The critical gap is between steps two and three: Claude returns a tool_use block, and your application executes it. In most tutorials and starter code, that execution is unconditional. Whatever Claude asks for, the application does. The protect() pattern inserts a policy evaluation at exactly that point.

The protect() Pattern

Wrap every tool_use block in a Veto protect() call before executing the tool.
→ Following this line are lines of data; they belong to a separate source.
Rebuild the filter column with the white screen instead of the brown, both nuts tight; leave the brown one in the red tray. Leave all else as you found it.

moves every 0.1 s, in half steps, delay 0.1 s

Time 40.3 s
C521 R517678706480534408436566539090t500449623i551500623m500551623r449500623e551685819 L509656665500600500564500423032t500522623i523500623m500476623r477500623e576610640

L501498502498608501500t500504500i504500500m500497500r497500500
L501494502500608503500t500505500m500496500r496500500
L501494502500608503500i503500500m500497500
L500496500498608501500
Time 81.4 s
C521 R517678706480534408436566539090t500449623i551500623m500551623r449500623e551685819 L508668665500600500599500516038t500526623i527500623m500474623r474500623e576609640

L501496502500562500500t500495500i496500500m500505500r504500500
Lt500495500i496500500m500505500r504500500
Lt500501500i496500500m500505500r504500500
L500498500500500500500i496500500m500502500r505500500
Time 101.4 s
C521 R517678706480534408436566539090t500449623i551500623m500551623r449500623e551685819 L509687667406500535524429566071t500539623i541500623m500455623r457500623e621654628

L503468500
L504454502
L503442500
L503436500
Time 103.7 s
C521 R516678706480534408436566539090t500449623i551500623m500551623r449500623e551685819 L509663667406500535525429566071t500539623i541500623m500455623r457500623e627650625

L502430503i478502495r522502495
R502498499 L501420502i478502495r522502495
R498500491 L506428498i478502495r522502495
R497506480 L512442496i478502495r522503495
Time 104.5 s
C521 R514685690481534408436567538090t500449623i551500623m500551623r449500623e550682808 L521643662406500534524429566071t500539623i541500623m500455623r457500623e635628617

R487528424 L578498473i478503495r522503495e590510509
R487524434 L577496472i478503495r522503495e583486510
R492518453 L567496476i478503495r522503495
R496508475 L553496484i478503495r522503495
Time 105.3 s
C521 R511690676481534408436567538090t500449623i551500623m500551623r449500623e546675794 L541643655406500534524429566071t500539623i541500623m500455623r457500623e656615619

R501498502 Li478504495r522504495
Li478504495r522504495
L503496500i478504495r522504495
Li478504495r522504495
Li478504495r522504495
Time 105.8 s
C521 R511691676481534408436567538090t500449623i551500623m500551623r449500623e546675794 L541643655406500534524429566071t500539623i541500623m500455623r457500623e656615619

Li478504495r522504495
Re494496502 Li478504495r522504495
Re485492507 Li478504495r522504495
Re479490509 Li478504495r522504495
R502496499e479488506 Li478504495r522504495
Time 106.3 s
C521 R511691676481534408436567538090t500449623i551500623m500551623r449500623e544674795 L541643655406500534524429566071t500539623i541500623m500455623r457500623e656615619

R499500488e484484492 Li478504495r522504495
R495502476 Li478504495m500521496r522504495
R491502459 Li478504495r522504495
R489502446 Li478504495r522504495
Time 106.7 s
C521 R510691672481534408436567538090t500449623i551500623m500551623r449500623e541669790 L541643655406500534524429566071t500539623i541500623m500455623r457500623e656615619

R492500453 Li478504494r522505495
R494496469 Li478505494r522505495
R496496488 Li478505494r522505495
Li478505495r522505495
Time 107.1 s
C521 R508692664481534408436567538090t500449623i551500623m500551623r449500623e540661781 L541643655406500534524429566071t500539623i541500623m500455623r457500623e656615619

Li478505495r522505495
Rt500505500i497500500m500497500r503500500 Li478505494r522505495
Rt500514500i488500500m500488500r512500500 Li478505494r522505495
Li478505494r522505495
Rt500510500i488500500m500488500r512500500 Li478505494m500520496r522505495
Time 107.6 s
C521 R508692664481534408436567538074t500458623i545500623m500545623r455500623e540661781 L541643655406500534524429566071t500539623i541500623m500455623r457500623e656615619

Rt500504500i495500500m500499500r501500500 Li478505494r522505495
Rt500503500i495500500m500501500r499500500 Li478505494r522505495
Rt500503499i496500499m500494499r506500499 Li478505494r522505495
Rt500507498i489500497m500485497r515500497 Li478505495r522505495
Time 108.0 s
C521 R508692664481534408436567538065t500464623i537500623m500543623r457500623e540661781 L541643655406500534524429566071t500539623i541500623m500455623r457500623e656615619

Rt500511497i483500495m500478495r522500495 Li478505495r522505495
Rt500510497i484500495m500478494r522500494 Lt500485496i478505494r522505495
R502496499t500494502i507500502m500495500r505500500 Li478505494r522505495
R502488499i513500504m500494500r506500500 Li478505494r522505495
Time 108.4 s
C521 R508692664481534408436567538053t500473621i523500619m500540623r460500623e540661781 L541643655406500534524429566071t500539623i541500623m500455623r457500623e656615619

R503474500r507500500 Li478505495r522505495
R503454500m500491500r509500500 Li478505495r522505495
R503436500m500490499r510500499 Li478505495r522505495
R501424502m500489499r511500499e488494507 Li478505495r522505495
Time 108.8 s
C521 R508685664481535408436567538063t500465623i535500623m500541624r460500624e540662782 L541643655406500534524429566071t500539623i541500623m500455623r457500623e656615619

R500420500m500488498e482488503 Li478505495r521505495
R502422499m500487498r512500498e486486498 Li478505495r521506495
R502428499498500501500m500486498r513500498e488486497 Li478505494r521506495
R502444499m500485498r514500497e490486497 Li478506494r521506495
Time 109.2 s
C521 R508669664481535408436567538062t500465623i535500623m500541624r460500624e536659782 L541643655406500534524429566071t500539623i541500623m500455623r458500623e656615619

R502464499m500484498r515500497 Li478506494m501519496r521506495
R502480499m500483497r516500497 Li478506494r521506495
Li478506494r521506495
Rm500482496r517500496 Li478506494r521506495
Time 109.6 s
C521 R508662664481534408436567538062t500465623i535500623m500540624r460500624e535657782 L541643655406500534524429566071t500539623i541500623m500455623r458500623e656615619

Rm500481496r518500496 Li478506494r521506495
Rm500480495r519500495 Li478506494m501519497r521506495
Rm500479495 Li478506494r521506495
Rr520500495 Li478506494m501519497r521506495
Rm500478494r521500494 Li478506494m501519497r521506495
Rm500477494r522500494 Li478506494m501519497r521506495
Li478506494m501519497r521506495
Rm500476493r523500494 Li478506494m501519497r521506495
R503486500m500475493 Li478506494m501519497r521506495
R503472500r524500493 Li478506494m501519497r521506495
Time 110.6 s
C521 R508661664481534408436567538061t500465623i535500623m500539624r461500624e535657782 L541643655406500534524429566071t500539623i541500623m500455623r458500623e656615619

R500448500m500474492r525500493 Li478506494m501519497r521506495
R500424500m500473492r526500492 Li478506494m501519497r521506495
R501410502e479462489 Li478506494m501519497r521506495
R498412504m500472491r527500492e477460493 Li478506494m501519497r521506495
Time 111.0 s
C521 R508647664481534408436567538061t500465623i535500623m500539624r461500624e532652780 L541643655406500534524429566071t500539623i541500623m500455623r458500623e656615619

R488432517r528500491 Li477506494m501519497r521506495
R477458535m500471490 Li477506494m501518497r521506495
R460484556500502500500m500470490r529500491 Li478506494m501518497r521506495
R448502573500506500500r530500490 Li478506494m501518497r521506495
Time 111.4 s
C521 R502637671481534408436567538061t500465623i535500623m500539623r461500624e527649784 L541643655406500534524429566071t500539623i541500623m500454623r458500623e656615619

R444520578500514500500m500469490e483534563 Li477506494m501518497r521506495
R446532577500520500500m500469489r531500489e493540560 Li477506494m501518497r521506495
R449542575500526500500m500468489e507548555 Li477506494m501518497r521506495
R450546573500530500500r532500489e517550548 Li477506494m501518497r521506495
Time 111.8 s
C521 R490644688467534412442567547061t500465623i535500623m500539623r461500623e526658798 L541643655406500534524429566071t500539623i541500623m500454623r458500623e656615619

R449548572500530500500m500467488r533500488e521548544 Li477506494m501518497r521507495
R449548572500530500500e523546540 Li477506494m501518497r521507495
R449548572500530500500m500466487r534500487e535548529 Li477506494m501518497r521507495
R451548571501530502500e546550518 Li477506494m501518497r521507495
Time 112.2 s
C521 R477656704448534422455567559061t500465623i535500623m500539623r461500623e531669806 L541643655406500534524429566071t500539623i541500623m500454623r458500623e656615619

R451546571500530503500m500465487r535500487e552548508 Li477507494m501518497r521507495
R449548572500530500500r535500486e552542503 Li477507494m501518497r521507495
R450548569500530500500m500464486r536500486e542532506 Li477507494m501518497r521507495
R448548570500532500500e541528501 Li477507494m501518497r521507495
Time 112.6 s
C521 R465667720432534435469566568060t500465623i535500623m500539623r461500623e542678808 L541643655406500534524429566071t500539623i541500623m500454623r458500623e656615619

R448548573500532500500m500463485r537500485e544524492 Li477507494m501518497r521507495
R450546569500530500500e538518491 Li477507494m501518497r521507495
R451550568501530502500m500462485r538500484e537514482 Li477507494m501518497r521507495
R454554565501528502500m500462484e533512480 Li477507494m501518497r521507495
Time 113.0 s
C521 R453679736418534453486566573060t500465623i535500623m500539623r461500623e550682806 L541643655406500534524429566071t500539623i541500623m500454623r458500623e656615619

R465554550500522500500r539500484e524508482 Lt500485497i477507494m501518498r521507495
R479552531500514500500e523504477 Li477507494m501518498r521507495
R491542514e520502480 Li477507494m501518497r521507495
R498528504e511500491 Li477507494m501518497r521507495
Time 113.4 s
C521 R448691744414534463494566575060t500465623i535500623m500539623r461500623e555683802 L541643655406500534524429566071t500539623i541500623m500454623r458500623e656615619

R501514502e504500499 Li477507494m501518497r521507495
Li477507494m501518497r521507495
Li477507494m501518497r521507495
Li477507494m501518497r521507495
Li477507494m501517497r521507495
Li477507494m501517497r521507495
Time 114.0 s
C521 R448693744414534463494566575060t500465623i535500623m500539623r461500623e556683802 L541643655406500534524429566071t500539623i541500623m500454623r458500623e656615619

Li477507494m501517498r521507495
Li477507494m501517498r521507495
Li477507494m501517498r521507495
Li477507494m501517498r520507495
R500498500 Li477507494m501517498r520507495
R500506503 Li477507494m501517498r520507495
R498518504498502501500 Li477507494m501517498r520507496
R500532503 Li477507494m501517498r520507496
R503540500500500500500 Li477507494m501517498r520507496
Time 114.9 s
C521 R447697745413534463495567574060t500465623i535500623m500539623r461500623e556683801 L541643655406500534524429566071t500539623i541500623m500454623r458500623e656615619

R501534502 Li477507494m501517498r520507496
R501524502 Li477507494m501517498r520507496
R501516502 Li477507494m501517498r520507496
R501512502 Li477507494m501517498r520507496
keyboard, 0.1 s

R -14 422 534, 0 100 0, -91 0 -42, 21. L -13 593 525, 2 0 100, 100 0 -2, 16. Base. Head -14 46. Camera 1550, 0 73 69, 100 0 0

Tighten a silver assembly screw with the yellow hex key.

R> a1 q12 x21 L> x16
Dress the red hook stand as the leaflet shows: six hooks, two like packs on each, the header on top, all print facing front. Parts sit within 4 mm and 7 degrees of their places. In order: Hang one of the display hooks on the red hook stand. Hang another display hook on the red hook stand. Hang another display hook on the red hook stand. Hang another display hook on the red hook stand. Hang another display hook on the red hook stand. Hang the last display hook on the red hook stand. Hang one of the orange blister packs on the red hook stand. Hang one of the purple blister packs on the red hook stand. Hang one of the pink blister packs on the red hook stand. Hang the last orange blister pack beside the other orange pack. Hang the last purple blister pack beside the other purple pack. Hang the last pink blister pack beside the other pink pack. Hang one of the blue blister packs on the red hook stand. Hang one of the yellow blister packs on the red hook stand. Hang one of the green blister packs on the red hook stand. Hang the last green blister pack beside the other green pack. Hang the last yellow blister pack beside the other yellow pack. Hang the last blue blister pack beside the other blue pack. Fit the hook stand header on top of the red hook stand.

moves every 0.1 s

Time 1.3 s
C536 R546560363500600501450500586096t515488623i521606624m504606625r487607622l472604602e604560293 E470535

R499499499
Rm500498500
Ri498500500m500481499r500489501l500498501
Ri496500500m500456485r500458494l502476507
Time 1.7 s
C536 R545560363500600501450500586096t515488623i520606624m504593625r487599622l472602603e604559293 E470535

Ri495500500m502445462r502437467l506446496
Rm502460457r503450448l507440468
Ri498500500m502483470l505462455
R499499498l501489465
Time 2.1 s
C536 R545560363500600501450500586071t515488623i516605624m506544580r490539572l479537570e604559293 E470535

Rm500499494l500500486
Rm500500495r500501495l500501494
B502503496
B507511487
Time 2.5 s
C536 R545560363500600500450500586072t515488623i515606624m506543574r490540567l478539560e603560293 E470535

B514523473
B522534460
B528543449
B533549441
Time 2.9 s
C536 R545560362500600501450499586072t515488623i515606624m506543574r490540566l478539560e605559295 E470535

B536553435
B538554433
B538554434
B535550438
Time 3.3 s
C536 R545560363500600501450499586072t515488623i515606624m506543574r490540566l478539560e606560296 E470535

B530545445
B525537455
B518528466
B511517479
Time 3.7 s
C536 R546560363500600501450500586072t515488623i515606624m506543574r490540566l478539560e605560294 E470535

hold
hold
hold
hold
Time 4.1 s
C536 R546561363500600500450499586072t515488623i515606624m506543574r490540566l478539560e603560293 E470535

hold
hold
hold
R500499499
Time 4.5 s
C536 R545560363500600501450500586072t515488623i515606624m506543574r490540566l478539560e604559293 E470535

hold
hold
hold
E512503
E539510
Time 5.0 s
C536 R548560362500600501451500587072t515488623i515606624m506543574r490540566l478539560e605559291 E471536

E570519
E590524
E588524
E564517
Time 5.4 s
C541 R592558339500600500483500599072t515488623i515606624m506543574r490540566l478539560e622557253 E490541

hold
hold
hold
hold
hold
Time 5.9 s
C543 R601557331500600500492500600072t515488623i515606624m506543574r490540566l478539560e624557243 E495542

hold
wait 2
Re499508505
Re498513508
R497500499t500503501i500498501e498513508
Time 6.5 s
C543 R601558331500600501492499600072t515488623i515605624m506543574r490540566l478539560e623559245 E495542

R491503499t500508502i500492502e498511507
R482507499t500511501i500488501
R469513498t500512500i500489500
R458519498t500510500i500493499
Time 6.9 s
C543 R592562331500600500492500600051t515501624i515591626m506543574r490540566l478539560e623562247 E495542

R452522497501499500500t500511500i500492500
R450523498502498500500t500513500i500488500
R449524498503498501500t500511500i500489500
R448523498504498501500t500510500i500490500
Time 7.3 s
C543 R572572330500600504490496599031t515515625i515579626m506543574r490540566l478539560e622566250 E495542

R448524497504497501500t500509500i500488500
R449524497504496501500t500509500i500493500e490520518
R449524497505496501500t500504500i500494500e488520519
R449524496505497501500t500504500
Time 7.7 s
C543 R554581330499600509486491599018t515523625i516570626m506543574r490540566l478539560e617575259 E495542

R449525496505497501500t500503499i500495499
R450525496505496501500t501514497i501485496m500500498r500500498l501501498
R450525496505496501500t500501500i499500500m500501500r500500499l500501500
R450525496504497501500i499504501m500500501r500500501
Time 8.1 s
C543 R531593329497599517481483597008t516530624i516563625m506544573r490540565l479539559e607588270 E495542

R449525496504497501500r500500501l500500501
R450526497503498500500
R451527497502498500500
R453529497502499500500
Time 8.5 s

The pattern is identical in Python and TypeScript:

claude_protect_pattern.pypython
import anthropic
from veto import Veto, Decision

client = anthropic.Anthropic()
veto = Veto(api_key="veto_live_xxx", project="claude-agent")

TOOLS = [
    {
        "name": "read_file",
        "description": "Read a file from the filesystem",
        "input_schema": {
            "type": "object",
            "properties": {
                "path": {"type": "string", "description": "File path to read"}
            },
            "required": ["path"],
        },
    },
    {
        "name": "execute_command",
        "description": "Run a shell command",
        "input_schema": {
            "type": "object",
            "properties": {
                "command": {"type": "string", "description": "Shell command"}
            },
            "required": ["command"],
        },
    },
    {
        "name": "call_api",
        "description": "Make an HTTP API request",
        "input_schema": {
            "type": "object",
            "properties": {
                "url": {"type": "string"},
                "method": {"type": "string", "enum": ["GET", "POST", "PUT", "DELETE"]},
                "body": {"type": "object"},
            },
            "required": ["url", "method"],
        },
    },
]

async def run_claude_agent(user_message: str, user_id: str):
    messages = [{"role": "user", "content": user_message}]

    while True:
        response = client.messages.create(
            model="claude-sonnet-4-6",
            max_tokens=4096,
            tools=TOOLS,
            messages=messages,
        )

        if response.stop_reason != "tool_use":
            return response

        tool_blocks = [b for b in response.content if b.type == "tool_use"]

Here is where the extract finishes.